Le porte-parole du Comité provincial de concertation et de développement de l'industrie du taxi (CPCDIT), Guy Chevrette

Vérification de sécurité: les taxis pour la prise d'empreintes digitales

Les dirigeants de l'industrie québécoise du taxi sont prêts à faire un pas de plus: ils s'engagent à soumettre tous leurs chauffeurs à la prise d'empreintes digitales pour assurer la sécurité des passagers.
Cette suggestion est conditionnelle à ce que le gouvernement du Québec impose la même vérification de sécurité à tous les transporteurs de personnes, incluant les chauffeurs d'Uber, a indiqué le comité provincial de concertation et de développement de l'industrie du taxi, par voie de communiqué. 
Selon le représentant de l'industrie du taxi, Guy Chevrette, la prise des empreintes digitales des chauffeurs de taxi serait «le moyen le plus safe, pas trompeur du tout» d'exclure les criminels du transport de personnes au Québec. 
M. Chevrette cible, entre autres, les chauffeurs d'Uber, après que l'histoire de Sam (nom fictif) ait été révélée par Le Soleil il y a quelques jours. Le permis de taxi de Sam, un ancien chauffeur de Québec, a été révoqué en raison de son casier judiciaire. Le Soleil apprenait que ce même chauffeur a été recruté par la multinationale et son sous-traitant, qui n'auraient pas repéré les antécédents criminels de l'individu. 
Une situation comme celle-ci ne serait pas possible aujourd'hui, alors que les chauffeurs de taxi, pour posséder un permis valide, doivent ne pas avoir été reconnus coupables d'une infraction criminelle dans les cinq dernières années. Un policier doit signer un document pour l'attester. Ce document coûterait, d'après M. Chevrette, entre 100 $ et 150 $, ce qui représenterait une somme considérable.

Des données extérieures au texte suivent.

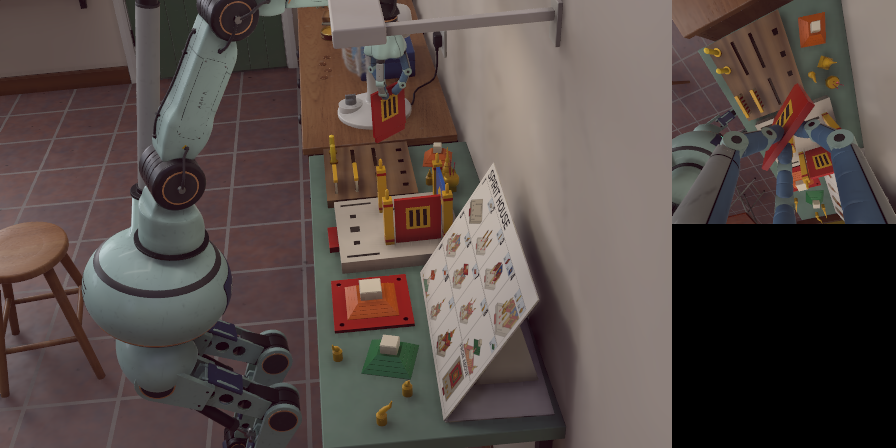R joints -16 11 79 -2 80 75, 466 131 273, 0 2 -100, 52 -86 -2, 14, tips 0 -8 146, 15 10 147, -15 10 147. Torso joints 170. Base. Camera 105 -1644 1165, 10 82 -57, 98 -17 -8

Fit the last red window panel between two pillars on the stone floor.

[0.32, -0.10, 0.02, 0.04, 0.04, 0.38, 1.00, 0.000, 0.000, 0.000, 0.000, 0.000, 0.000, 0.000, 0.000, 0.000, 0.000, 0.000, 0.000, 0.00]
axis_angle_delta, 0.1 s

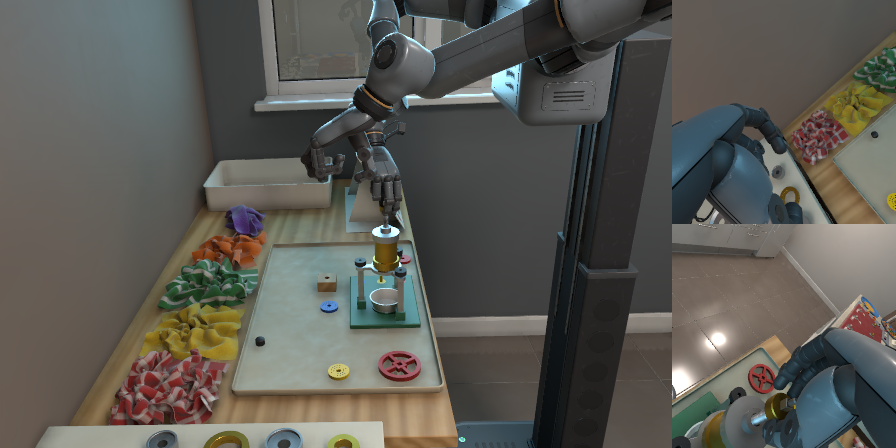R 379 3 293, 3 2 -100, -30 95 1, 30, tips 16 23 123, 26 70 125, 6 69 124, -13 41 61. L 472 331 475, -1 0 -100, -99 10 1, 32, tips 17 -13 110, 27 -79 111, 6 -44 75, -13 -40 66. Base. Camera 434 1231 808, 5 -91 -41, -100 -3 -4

En revanche, il faut débourser 42 $ pour compléter la vérification de sécurité exigée par Uber. 
«Par rapport au protocole, c'est peut-être légal, mais par rapport à la sécurité des citoyens», ce ne l'est pas, a commenté M. Chevrette, inquiet que des passagers puissent embarquer à bord d'un véhicule conduit par un ancien criminel. 
Une mesure nécessaire
Cette prise de position de l'industrie du taxi s'inscrit dans sa volonté de voir la loi sur les services de transport par taxi être modernisée. «La sécurité des gens, ça mérite une contrainte. C'est nécessaire quand on modernise d'améliorer la situation, plus particulièrement sur une compagnie qui se fout des règles, des lois à travers le monde», a ajouté M. Chevrette. 

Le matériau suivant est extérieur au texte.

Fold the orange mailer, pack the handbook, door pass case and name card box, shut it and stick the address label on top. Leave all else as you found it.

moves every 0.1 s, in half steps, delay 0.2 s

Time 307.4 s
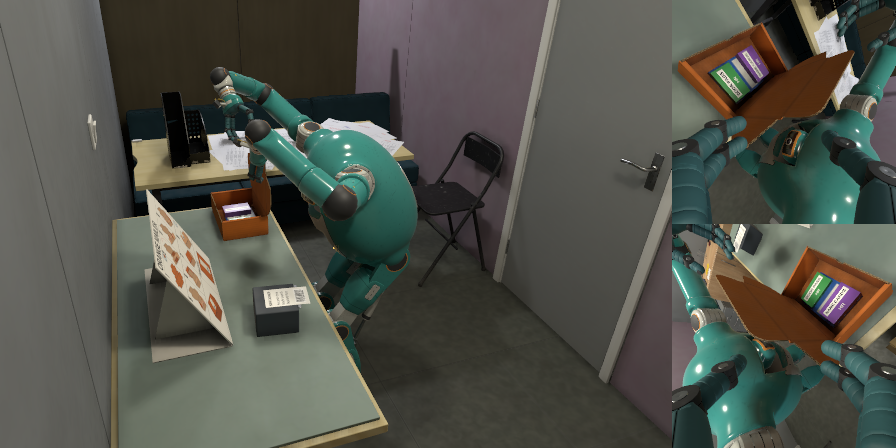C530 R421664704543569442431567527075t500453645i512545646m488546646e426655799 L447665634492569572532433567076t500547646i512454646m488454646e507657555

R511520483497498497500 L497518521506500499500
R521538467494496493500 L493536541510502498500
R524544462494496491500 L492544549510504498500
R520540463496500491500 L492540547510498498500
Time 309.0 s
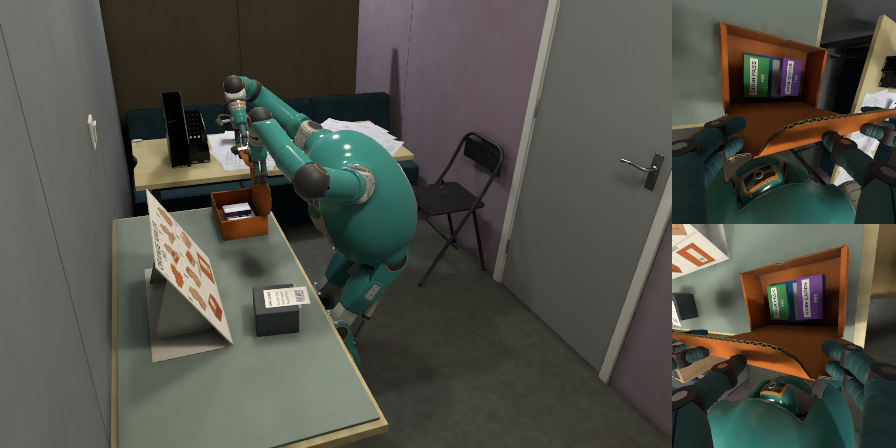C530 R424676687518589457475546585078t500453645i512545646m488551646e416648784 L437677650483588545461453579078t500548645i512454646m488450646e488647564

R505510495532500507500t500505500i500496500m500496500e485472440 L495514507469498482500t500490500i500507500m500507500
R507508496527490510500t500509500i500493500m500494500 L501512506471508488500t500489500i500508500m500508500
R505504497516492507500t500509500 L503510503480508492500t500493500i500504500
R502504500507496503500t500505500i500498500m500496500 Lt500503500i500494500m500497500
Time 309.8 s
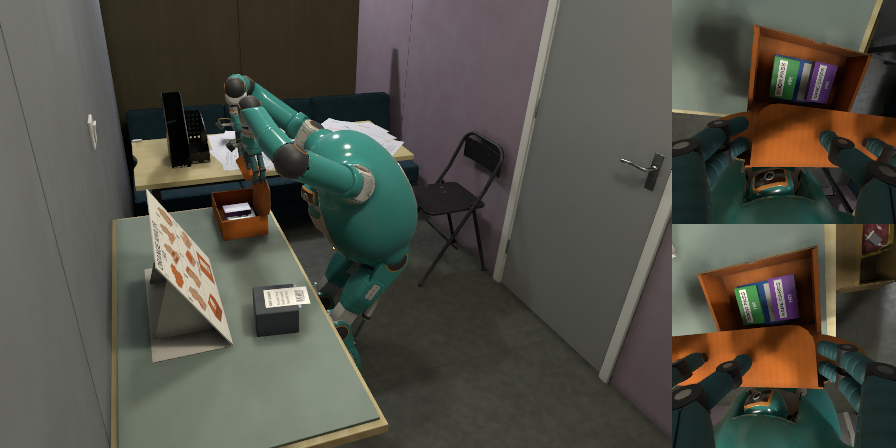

Dans les pages du Soleil de samedi, le porte-parole du Regroupement des intermédiaires de taxi de Québec, Abdallah Homsy, a défendu que le cas de Sam était instructif à la lumière de l'exclusion de 8000 chauffeurs Uber à Boston. La semaine dernière, tous ces chauffeurs ont été exclus d'un coup après qu'une nouvelle vérification des antécédents judiciaires, exigée par l'État du Massachusetts, ait permis de déceler qu'une proportion élevée d'entre eux avait un casier judiciaire trop lourd pour rester à l'emploi d'Uber.
Ces révélations sont inquiétantes, estime Guy Chevrette. «On ne joue pas avec la sécurité du monde. Ce qui est arrivé à Boston, 8000 dossiers criminels, c'est grave en maudit», a-t-il souligné. «On va s'y soumettre nous autres aussi, mais il faut que les chauffeurs d'Uber le fasse aussi», a ajouté M. Chevrette au sujet de la vérification de sécurité par la prise d'empreintes digitales.